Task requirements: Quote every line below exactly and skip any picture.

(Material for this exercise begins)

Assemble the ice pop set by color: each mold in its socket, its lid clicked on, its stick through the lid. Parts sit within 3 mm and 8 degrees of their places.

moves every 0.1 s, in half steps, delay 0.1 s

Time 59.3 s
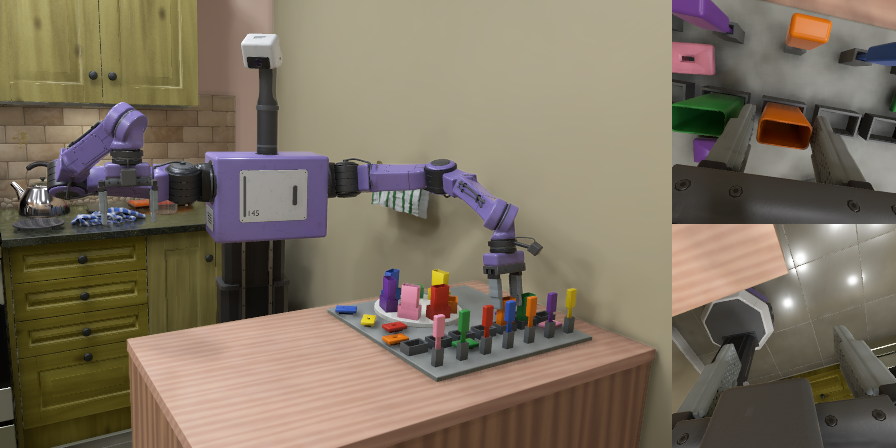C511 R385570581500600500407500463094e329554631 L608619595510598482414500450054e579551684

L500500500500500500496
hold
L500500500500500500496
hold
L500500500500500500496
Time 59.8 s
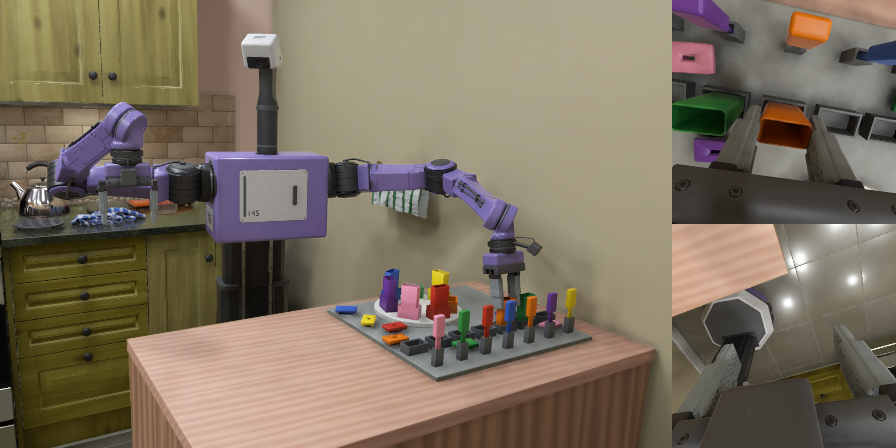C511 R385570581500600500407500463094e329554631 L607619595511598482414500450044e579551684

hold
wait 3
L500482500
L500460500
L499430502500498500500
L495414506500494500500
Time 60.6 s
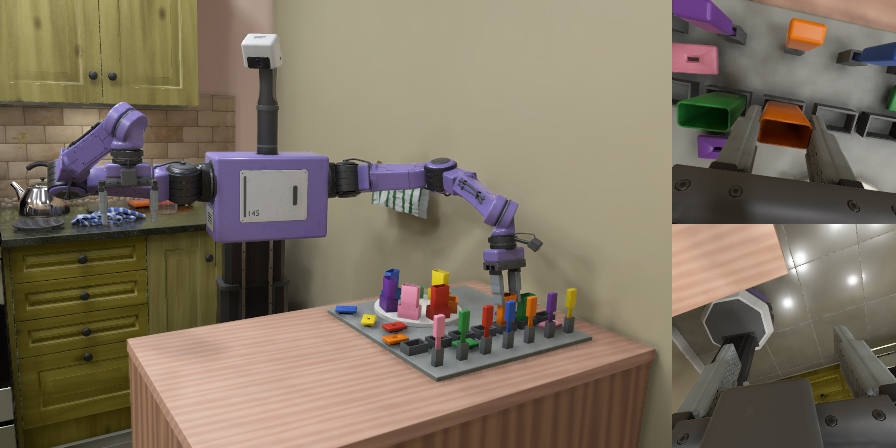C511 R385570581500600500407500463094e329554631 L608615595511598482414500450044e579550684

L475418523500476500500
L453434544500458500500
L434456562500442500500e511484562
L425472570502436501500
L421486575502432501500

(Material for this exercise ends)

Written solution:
Assemble the ice pop set by color: each mold in its socket, its lid clicked on, its stick through the lid. Parts sit within 3 mm and 8 degrees of their places.

moves every 0.1 s, in half steps, delay 0.1 s

Time 59.3 s
C511 R385570581500600500407500463094e329554631 L608619595510598482414500450054e579551684

L500500500500500500496
hold
L500500500500500500496
hold
L500500500500500500496
Time 59.8 s
C511 R385570581500600500407500463094e329554631 L607619595511598482414500450044e579551684

hold
wait 3
L500482500
L500460500
L499430502500498500500
L495414506500494500500
Time 60.6 s
C511 R385570581500600500407500463094e329554631 L608615595511598482414500450044e579550684

L475418523500476500500
L453434544500458500500
L434456562500442500500e511484562
L425472570502436501500
L421486575502432501500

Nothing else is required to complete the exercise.